Donnerstag, 15. Oktober 2009

Kostenlose Gerechtigkeit

Gigantischer Erfolg der ersten sozialpolitischen Maßnahme der neuen Großen Koalition der Nationalen Verantwortung. Rund 1.800 deutsche Zeitungen, Fernsehsender und Radiostationen ließen sich die von den Spitzen von FDP und CDU/CSU verabredete "Besserstellung" von Hartz 4-Empfängern nicht entgehen. Begeistert werden Vor- und Nachteile der Maßnahme erörtert, mit der das "Schonvermögen" verdreifacht werden soll, wie die "Rheinische Post" überschlagen hat. Die ehemals renommierte "Welt" glaubt glatt, "Hartz-IV-Empfänger sollen mehr fürs Alter sparen", das "Versicherungsportal" fantasiert gar "Schonvermögen soll kräftig erhöht werden", als sei vorgesehen, die Konten von Hartz-IV-Empfängern durch staatliche Zuzahlungen aufzufüllen.

Dennoch jubelt das Arbeitslosenmagazin "Bild": "Schwarz-Gelb macht Hartz-IV gerechter!" Daran ist selbstverständlich nicht gedacht, denn selbstverständlich handelt es sich bei der Erhöhung des Schonvermögen von derzeit 250 Euro auf 700 Euro pro Lebensjahr nicht um eine Erhöhung von praktisch vorhandenem, sondern nur um staatliche Duldung von theoretisch möglichem Vermögen, das sechs Jahre nach der Zusammenlegung von Arbeitslosen- und Sozialhilfe sowieso niemand mehr hat: Wer von den 2,3 Millionen Langzeitarbeitslosen anno 2006 noch über ein Vermögen von 50.000 verfügte, war verpflichtet, es bis auf einen Rest von 17.500 Euro zu verbrauchen, ehe er Anrecht auf Hartz-IV-Zahlungen hatte. Wer ein Haus hatte, hat es seitdem verkaufen müssen, das eingenommene Geld ist unterdessen auch verbraucht.
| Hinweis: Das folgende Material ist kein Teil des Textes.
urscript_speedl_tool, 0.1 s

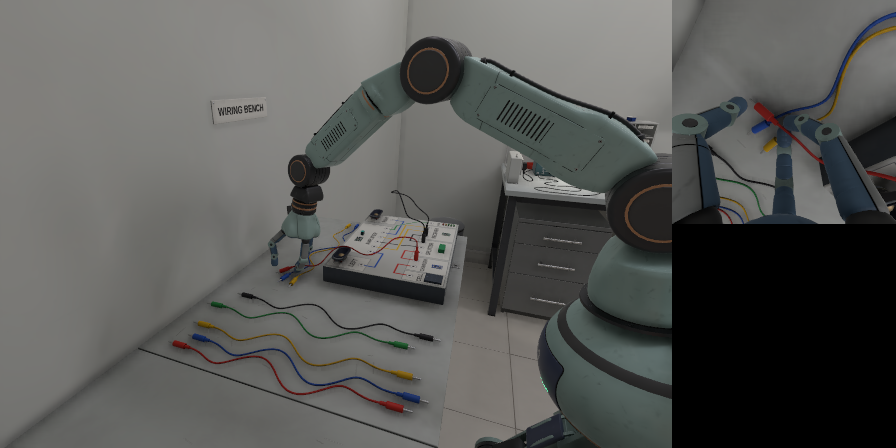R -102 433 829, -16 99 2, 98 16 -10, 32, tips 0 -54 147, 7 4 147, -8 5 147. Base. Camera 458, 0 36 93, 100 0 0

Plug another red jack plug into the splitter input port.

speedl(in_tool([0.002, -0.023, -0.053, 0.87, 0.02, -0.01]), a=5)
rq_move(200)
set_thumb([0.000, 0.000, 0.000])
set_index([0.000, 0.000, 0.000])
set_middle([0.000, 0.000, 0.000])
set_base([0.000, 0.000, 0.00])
Zeit, für Gerechtigkeit, die gut ankommt, aber keinen Cent kostet. Warum allerdings das Schonvermögen im Zuge der Koalitionsverhandlungen nicht gleich auf sieben, elf oder 77 Millionen Euro erhöht worden ist, wissen nur die Koalitionäre. Gekostet hätte das auch nicht mehr!

2 Kommentare:

Eisenschwein hat gesagt…

die denken eben - offenbar im gegensatz zu dir - in die zukunft. und rechnen die schlitzohrigkeit der hartz iv-empfänger gleich mit rein.

derherold hat gesagt…

Na ja, sooo dämlich, 50 Mille auf dem Konto stehen zu lassen, um es per Kontoauszug mit seinem Antrag auf ALGII einzureichen, werden wohl nur die wenigsten gewesen sein ... und daß es eine Welle von ETW/EFH-Verkäufen gegeben hat, ist mir neu.
Kritisch war/ist der Verbrauch von Vermögen aus Versicherungsansprüchen (iwS).
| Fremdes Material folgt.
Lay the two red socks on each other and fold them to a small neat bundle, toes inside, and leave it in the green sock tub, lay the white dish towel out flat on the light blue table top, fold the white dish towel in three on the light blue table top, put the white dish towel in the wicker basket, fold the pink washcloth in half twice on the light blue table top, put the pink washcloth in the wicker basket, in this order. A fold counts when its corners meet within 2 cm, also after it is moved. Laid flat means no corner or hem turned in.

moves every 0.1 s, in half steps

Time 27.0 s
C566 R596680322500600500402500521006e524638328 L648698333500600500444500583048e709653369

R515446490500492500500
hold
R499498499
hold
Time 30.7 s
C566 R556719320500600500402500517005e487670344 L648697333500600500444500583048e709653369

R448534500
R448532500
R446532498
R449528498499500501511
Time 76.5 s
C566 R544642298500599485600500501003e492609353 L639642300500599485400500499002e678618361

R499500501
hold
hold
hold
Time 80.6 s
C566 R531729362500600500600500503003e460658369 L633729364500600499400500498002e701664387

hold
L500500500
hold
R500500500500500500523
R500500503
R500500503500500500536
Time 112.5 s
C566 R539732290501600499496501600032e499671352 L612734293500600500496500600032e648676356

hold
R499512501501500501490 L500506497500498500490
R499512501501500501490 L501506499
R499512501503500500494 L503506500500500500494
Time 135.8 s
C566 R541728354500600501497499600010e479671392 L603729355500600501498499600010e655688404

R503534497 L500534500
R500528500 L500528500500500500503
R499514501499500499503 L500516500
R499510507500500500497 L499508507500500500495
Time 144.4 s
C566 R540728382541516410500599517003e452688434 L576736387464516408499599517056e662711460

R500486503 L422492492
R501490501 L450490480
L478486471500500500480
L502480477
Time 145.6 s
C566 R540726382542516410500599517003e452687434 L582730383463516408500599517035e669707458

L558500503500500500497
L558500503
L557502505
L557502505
Die Erhöhung des Schonvermögens ist deshalb so t-o-l-l, weil sowieso jeder versucht hat, ein etwaig auszuweisendes Vermögen zu "verschleiern" ... insofern dürfte die gute Tat der designierten neuen Regierung kaum einen Rubel kosten.

Das ist so, als ob man verspricht, den überlebenden Veteranen von 1870/71 endlich einen Ehrensold zu zahlen... oder denen vom Sturm aufs Winterdings.